総務省によりますと、板橋区では空襲による死者は500人、被害を受けた建物は1万2000軒に上り、6万人を超える被害者が出ました。区内でも戦争の被害があった事実を若い世代に伝えたいと、板橋区は今回の展示会を開催しました。
会場を訪れた人は「戦争をやめさせたいです」(6歳・男の子)、「わが子が戦争に行くのはどう考えても耐えられないと思うので、繰り返さないようにとすごく思う」(30代・女性)などと話していました。また、2歳の時に空襲を経験したという80代の男性は「爆弾が落ちるから夜間は灯を消したり外に灯が漏れないようにして料理した」と自身の体験を話した上で「子どもが自発的にこういうこと(戦争と平和について)勉強しましょうということはなかなかないから、学校と家庭できちんと教える。それに尽きると思う」と語りました。
展示会は8月6日まで開かれています。板橋区の担当者は命の大切さを感じ取ってもらい、平和について考えるきっかけにしてほしいとしています。
<戦争の記憶を伝承 都内でも取り組み>
間もなく終戦から80年を迎えます。東京都内でも当時の記憶を伝承しようと、板橋区以外でもさまざまな取り組みが行われています。

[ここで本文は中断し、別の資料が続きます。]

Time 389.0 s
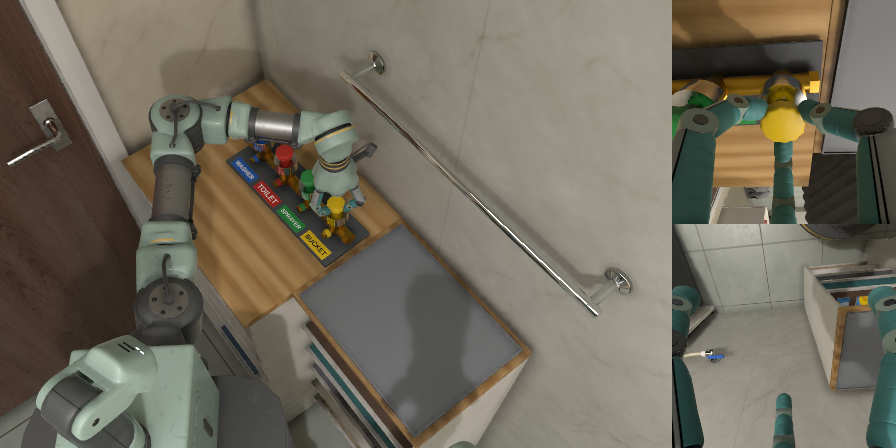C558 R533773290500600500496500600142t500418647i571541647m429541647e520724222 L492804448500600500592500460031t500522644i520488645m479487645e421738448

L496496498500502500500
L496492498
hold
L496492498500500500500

杉並区は被爆資料などを8月15日まで区役所で展示しています。また、目黒区は5日から7日まで「平和の特派員」として小中学生を広島市へ派遣するなど、戦争の悲惨さや平和の尊さを伝える取り組みを行っています。世田谷区の郷土資料館では「戦時下のくらし」をテーマに特別展示が行われています。早稲田大学は6日と9日、原爆開発者の罪と悔恨を描いた英語による能舞台「オッペンハイマー」を上演します。